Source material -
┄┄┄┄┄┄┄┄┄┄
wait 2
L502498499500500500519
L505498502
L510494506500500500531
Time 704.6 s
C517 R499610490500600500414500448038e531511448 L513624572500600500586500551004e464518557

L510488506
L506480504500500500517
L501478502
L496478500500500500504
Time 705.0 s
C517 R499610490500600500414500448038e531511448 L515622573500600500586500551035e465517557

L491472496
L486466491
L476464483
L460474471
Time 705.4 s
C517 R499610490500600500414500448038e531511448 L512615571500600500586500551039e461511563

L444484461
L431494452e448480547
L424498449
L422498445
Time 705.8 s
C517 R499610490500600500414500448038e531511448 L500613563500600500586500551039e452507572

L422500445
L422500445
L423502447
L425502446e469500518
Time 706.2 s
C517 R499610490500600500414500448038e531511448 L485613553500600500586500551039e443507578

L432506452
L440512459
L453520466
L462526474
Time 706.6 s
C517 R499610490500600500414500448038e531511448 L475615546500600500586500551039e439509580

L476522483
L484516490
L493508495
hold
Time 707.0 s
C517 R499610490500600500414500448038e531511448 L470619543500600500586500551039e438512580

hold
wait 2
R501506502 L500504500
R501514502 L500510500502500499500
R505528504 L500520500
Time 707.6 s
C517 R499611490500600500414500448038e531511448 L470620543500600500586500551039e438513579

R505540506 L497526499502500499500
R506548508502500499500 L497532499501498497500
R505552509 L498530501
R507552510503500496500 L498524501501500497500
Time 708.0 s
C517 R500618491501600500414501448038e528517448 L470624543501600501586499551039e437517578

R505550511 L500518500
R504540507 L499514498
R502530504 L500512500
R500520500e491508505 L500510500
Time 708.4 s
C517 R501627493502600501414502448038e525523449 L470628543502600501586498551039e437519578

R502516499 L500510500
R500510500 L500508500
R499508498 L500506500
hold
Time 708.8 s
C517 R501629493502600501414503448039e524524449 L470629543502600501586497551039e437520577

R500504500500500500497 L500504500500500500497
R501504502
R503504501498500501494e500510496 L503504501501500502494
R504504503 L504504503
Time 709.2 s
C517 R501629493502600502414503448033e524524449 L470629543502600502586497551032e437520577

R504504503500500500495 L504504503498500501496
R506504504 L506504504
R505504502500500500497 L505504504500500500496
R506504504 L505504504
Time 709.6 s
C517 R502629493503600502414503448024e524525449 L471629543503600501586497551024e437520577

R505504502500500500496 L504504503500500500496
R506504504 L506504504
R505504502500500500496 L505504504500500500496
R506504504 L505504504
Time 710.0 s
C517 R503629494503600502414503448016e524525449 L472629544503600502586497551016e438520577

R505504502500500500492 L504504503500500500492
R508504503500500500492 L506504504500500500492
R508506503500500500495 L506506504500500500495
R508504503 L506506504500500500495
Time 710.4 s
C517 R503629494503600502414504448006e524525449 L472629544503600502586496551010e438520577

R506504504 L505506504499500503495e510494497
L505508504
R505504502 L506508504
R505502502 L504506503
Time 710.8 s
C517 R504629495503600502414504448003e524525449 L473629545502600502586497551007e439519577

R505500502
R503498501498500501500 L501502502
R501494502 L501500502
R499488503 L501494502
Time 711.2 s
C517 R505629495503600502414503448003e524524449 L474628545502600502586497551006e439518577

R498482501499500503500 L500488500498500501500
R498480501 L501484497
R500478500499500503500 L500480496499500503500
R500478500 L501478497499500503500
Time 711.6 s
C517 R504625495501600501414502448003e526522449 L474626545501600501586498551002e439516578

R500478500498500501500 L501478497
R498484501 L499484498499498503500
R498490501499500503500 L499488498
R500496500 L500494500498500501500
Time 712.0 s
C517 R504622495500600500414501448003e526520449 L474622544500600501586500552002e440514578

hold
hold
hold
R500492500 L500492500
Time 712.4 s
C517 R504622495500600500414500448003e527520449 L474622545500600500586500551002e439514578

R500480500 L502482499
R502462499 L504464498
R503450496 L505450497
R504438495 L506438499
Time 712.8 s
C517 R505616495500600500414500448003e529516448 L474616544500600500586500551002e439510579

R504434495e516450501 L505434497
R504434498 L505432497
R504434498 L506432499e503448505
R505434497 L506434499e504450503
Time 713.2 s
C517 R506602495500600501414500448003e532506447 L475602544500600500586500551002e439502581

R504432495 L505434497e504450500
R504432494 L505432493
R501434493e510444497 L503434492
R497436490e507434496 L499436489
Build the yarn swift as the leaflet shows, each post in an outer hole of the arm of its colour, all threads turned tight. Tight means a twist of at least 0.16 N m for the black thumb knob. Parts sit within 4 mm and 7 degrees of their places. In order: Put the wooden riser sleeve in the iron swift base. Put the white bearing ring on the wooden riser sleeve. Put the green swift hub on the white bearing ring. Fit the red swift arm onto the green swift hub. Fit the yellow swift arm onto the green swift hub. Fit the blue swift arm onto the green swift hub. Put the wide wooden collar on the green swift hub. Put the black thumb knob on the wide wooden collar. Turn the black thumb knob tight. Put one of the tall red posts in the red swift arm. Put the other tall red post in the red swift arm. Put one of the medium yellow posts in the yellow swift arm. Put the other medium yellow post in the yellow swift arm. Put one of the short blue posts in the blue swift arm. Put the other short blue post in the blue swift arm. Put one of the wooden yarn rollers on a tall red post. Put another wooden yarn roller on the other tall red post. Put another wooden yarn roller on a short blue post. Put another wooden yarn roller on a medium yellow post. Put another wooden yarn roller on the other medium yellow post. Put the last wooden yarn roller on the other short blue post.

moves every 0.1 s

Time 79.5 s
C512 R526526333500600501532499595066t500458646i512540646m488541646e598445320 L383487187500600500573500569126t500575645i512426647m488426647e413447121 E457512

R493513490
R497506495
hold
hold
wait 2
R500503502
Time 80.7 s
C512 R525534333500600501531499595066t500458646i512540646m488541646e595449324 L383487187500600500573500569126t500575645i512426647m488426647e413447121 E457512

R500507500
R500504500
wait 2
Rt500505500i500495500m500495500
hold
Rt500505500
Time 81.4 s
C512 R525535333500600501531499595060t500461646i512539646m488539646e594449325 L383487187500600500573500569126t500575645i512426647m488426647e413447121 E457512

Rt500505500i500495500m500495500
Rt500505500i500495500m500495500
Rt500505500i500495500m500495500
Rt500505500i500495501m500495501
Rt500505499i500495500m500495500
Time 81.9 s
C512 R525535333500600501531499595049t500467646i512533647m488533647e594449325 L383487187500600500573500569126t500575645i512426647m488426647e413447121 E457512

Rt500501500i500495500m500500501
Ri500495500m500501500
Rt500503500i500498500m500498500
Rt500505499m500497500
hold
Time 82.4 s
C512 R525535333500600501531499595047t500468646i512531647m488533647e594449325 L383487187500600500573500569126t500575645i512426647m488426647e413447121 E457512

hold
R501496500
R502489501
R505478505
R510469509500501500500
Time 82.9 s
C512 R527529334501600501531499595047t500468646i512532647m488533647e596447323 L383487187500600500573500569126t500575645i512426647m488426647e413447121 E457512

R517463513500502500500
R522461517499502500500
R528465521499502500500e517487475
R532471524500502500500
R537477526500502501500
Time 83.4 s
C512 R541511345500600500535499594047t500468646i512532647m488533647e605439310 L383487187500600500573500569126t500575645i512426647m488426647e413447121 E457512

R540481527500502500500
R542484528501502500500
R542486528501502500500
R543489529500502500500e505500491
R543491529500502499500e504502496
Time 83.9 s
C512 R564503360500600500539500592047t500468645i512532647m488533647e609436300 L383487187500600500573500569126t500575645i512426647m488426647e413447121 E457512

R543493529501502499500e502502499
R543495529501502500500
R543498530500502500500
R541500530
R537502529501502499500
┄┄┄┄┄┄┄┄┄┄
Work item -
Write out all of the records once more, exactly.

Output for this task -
wait 2
L502498499500500500519
L505498502
L510494506500500500531
Time 704.6 s
C517 R499610490500600500414500448038e531511448 L513624572500600500586500551004e464518557

L510488506
L506480504500500500517
L501478502
L496478500500500500504
Time 705.0 s
C517 R499610490500600500414500448038e531511448 L515622573500600500586500551035e465517557

L491472496
L486466491
L476464483
L460474471
Time 705.4 s
C517 R499610490500600500414500448038e531511448 L512615571500600500586500551039e461511563

L444484461
L431494452e448480547
L424498449
L422498445
Time 705.8 s
C517 R499610490500600500414500448038e531511448 L500613563500600500586500551039e452507572

L422500445
L422500445
L423502447
L425502446e469500518
Time 706.2 s
C517 R499610490500600500414500448038e531511448 L485613553500600500586500551039e443507578

L432506452
L440512459
L453520466
L462526474
Time 706.6 s
C517 R499610490500600500414500448038e531511448 L475615546500600500586500551039e439509580

L476522483
L484516490
L493508495
hold
Time 707.0 s
C517 R499610490500600500414500448038e531511448 L470619543500600500586500551039e438512580

hold
wait 2
R501506502 L500504500
R501514502 L500510500502500499500
R505528504 L500520500
Time 707.6 s
C517 R499611490500600500414500448038e531511448 L470620543500600500586500551039e438513579

R505540506 L497526499502500499500
R506548508502500499500 L497532499501498497500
R505552509 L498530501
R507552510503500496500 L498524501501500497500
Time 708.0 s
C517 R500618491501600500414501448038e528517448 L470624543501600501586499551039e437517578

R505550511 L500518500
R504540507 L499514498
R502530504 L500512500
R500520500e491508505 L500510500
Time 708.4 s
C517 R501627493502600501414502448038e525523449 L470628543502600501586498551039e437519578

R502516499 L500510500
R500510500 L500508500
R499508498 L500506500
hold
Time 708.8 s
C517 R501629493502600501414503448039e524524449 L470629543502600501586497551039e437520577

R500504500500500500497 L500504500500500500497
R501504502
R503504501498500501494e500510496 L503504501501500502494
R504504503 L504504503
Time 709.2 s
C517 R501629493502600502414503448033e524524449 L470629543502600502586497551032e437520577

R504504503500500500495 L504504503498500501496
R506504504 L506504504
R505504502500500500497 L505504504500500500496
R506504504 L505504504
Time 709.6 s
C517 R502629493503600502414503448024e524525449 L471629543503600501586497551024e437520577

R505504502500500500496 L504504503500500500496
R506504504 L506504504
R505504502500500500496 L505504504500500500496
R506504504 L505504504
Time 710.0 s
C517 R503629494503600502414503448016e524525449 L472629544503600502586497551016e438520577

R505504502500500500492 L504504503500500500492
R508504503500500500492 L506504504500500500492
R508506503500500500495 L506506504500500500495
R508504503 L506506504500500500495
Time 710.4 s
C517 R503629494503600502414504448006e524525449 L472629544503600502586496551010e438520577

R506504504 L505506504499500503495e510494497
L505508504
R505504502 L506508504
R505502502 L504506503
Time 710.8 s
C517 R504629495503600502414504448003e524525449 L473629545502600502586497551007e439519577

R505500502
R503498501498500501500 L501502502
R501494502 L501500502
R499488503 L501494502
Time 711.2 s
C517 R505629495503600502414503448003e524524449 L474628545502600502586497551006e439518577

R498482501499500503500 L500488500498500501500
R498480501 L501484497
R500478500499500503500 L500480496499500503500
R500478500 L501478497499500503500
Time 711.6 s
C517 R504625495501600501414502448003e526522449 L474626545501600501586498551002e439516578

R500478500498500501500 L501478497
R498484501 L499484498499498503500
R498490501499500503500 L499488498
R500496500 L500494500498500501500
Time 712.0 s
C517 R504622495500600500414501448003e526520449 L474622544500600501586500552002e440514578

hold
hold
hold
R500492500 L500492500
Time 712.4 s
C517 R504622495500600500414500448003e527520449 L474622545500600500586500551002e439514578

R500480500 L502482499
R502462499 L504464498
R503450496 L505450497
R504438495 L506438499
Time 712.8 s
C517 R505616495500600500414500448003e529516448 L474616544500600500586500551002e439510579

R504434495e516450501 L505434497
R504434498 L505432497
R504434498 L506432499e503448505
R505434497 L506434499e504450503
Time 713.2 s
C517 R506602495500600501414500448003e532506447 L475602544500600500586500551002e439502581

R504432495 L505434497e504450500
R504432494 L505432493
R501434493e510444497 L503434492
R497436490e507434496 L499436489
Build the yarn swift as the leaflet shows, each post in an outer hole of the arm of its colour, all threads turned tight. Tight means a twist of at least 0.16 N m for the black thumb knob. Parts sit within 4 mm and 7 degrees of their places. In order: Put the wooden riser sleeve in the iron swift base. Put the white bearing ring on the wooden riser sleeve. Put the green swift hub on the white bearing ring. Fit the red swift arm onto the green swift hub. Fit the yellow swift arm onto the green swift hub. Fit the blue swift arm onto the green swift hub. Put the wide wooden collar on the green swift hub. Put the black thumb knob on the wide wooden collar. Turn the black thumb knob tight. Put one of the tall red posts in the red swift arm. Put the other tall red post in the red swift arm. Put one of the medium yellow posts in the yellow swift arm. Put the other medium yellow post in the yellow swift arm. Put one of the short blue posts in the blue swift arm. Put the other short blue post in the blue swift arm. Put one of the wooden yarn rollers on a tall red post. Put another wooden yarn roller on the other tall red post. Put another wooden yarn roller on a short blue post. Put another wooden yarn roller on a medium yellow post. Put another wooden yarn roller on the other medium yellow post. Put the last wooden yarn roller on the other short blue post.

moves every 0.1 s

Time 79.5 s
C512 R526526333500600501532499595066t500458646i512540646m488541646e598445320 L383487187500600500573500569126t500575645i512426647m488426647e413447121 E457512

R493513490
R497506495
hold
hold
wait 2
R500503502
Time 80.7 s
C512 R525534333500600501531499595066t500458646i512540646m488541646e595449324 L383487187500600500573500569126t500575645i512426647m488426647e413447121 E457512

R500507500
R500504500
wait 2
Rt500505500i500495500m500495500
hold
Rt500505500
Time 81.4 s
C512 R525535333500600501531499595060t500461646i512539646m488539646e594449325 L383487187500600500573500569126t500575645i512426647m488426647e413447121 E457512

Rt500505500i500495500m500495500
Rt500505500i500495500m500495500
Rt500505500i500495500m500495500
Rt500505500i500495501m500495501
Rt500505499i500495500m500495500
Time 81.9 s
C512 R525535333500600501531499595049t500467646i512533647m488533647e594449325 L383487187500600500573500569126t500575645i512426647m488426647e413447121 E457512

Rt500501500i500495500m500500501
Ri500495500m500501500
Rt500503500i500498500m500498500
Rt500505499m500497500
hold
Time 82.4 s
C512 R525535333500600501531499595047t500468646i512531647m488533647e594449325 L383487187500600500573500569126t500575645i512426647m488426647e413447121 E457512

hold
R501496500
R502489501
R505478505
R510469509500501500500
Time 82.9 s
C512 R527529334501600501531499595047t500468646i512532647m488533647e596447323 L383487187500600500573500569126t500575645i512426647m488426647e413447121 E457512

R517463513500502500500
R522461517499502500500
R528465521499502500500e517487475
R532471524500502500500
R537477526500502501500
Time 83.4 s
C512 R541511345500600500535499594047t500468646i512532647m488533647e605439310 L383487187500600500573500569126t500575645i512426647m488426647e413447121 E457512

R540481527500502500500
R542484528501502500500
R542486528501502500500
R543489529500502500500e505500491
R543491529500502499500e504502496
Time 83.9 s
C512 R564503360500600500539500592047t500468645i512532647m488533647e609436300 L383487187500600500573500569126t500575645i512426647m488426647e413447121 E457512

R543493529501502499500e502502499
R543495529501502500500
R543498530500502500500
R541500530
R537502529501502499500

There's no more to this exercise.